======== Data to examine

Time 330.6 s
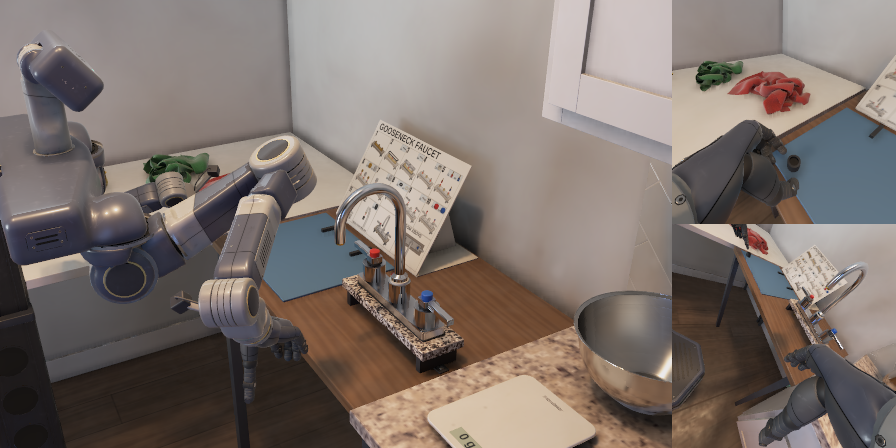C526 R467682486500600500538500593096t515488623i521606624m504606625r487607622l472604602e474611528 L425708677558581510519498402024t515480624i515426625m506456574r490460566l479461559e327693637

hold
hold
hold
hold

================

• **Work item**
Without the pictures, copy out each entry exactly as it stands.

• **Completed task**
Time 330.6 s
C526 R467682486500600500538500593096t515488623i521606624m504606625r487607622l472604602e474611528 L425708677558581510519498402024t515480624i515426625m506456574r490460566l479461559e327693637

hold
hold
hold
hold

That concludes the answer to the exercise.